Most parents hope their children will grow up to be well-informed, charitable adults who are politically engaged.
But children don’t go from preschool to the voting booths without some guidance.
When asked whether parents or schools should teach children citizenship, parent Jonathan Brill responded with a resounding "both" in an article for The Atlantic.
“Schools should teach and reinforce lessons consistent with what's commonly accepted to be good citizenship, or at the very least social best practices — if for no other reason than these kids have to be trapped in confined, highly social spaces with one another for something like 13 years,” Brill wrote.
While schools do need to work on building better citizens, it is also parents' responsibility to assist in this goal, Brill said.

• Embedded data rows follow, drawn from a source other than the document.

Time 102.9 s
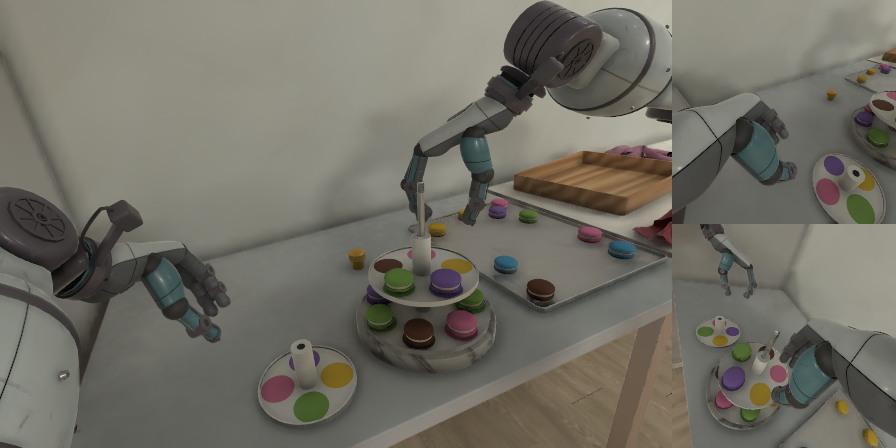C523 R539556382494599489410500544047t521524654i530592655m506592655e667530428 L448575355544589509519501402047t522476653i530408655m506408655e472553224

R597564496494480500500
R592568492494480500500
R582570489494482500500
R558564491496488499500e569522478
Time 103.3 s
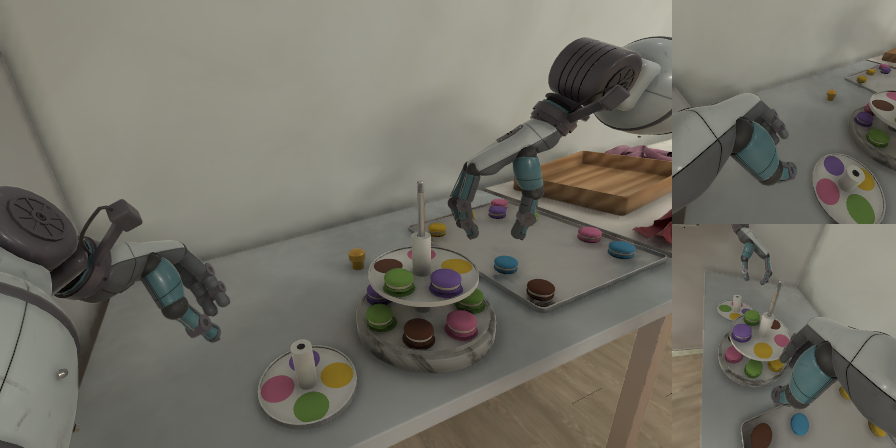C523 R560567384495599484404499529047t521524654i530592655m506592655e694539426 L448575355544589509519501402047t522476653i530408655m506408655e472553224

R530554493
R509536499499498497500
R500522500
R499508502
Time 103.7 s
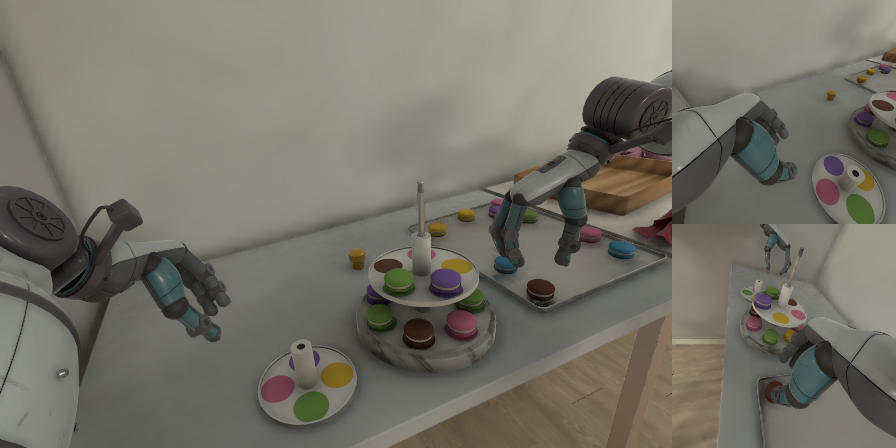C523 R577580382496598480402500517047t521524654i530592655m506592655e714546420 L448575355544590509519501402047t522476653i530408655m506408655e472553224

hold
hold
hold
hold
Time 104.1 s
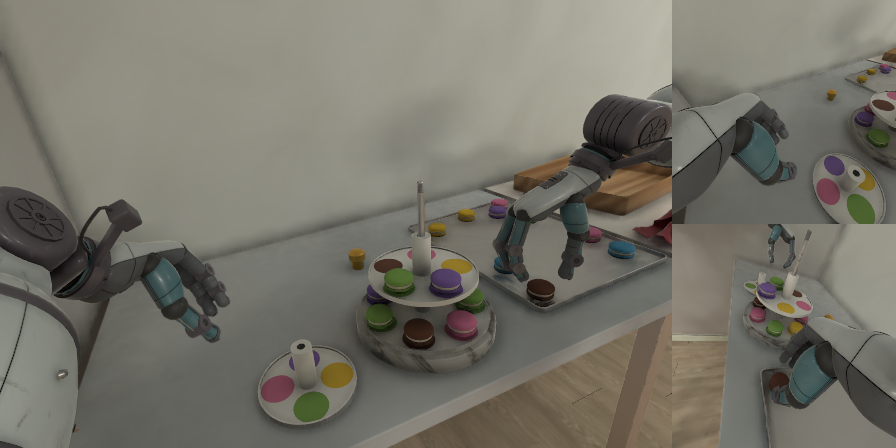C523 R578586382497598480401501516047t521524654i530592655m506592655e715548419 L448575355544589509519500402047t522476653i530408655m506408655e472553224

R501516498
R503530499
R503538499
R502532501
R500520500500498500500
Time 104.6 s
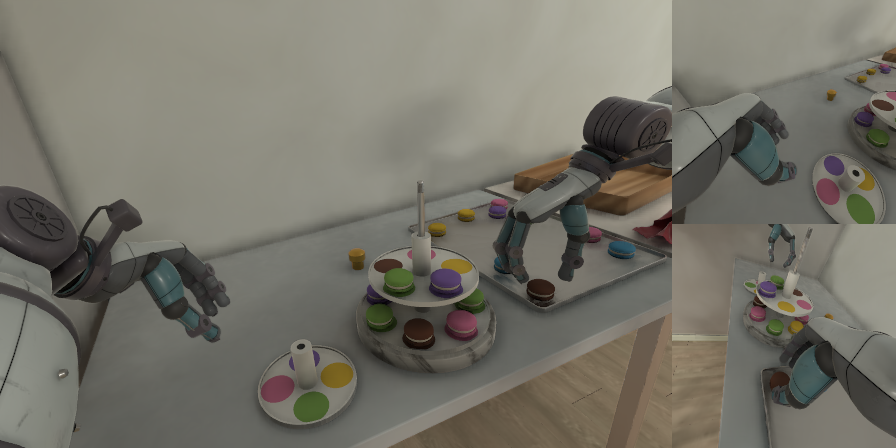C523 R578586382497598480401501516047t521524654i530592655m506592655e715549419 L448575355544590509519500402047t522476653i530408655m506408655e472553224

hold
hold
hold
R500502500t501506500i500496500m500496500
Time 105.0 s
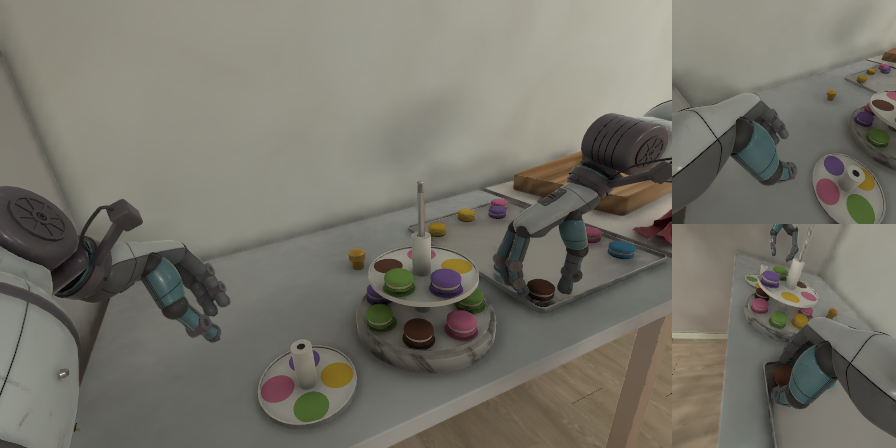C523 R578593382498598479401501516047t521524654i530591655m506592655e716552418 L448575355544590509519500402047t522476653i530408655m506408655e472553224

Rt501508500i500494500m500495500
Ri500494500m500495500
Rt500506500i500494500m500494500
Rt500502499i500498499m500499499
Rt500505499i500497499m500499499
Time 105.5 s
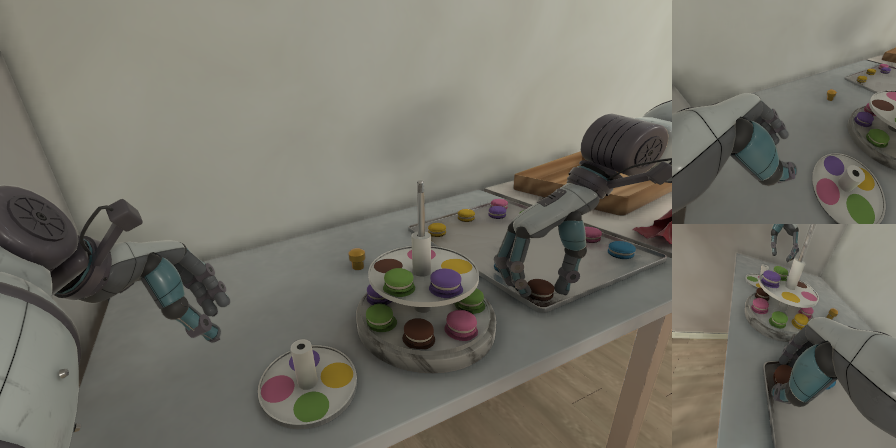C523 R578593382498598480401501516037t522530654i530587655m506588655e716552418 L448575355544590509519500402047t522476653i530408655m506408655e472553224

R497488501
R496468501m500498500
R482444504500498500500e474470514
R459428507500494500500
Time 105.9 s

“Talking through these things softly and in private in times of little or no stress seems to be way more effective and compassionate than it would be for a teacher,” he wrote. “In this way, I can have neutral, peer-level conversations with my kid about the benefits of socially responsible actions that doesn't come across as authoritative or achievement-based.”
In recent years, many people became concerned about the lack of good citizenship teaching among children, Jon Schnur reported for Time. As a response, many movements sprang up that focused on having parents and schools work together.
One aim of the movement is to build character strengths, such as perseverance and responsibility. Schnur noted that self-discipline is a bigger factor in GPAs than IQ level.
The movement also works on initiating children into democracy, even though they are unable to vote or serve on a jury.
“American education needs a major expansion into all these areas, and these educators are planting initial seeds,” Schnur wrote. “With No Child Left Behind being dismantled, states and local schools have the important opportunity to reassess priorities beyond testing and academics and ensure that we’re not just focused on creating good students but also good citizens.”
The best way for parents to teach students how to be good citizens is by being positive examples and inviting children to help them.
Goodcitizen.org, which is dedicated to helping parents and youth leaders teach children, suggests recycling, encouraging them to say “please” and “thank you,” talking about national issues, volunteering and going to vote together.
Marilyn Price-Mitchell wrote for Psychology Today that children can show their citizenship by being responsible for their actions, leadership and innovative thinking.
“Children can be inspired, equipped, and mobilized to make a difference in the world,” Price-Mitchell explained. “Not only do children's actions help others, research shows it helps them become happier, more successful adults.”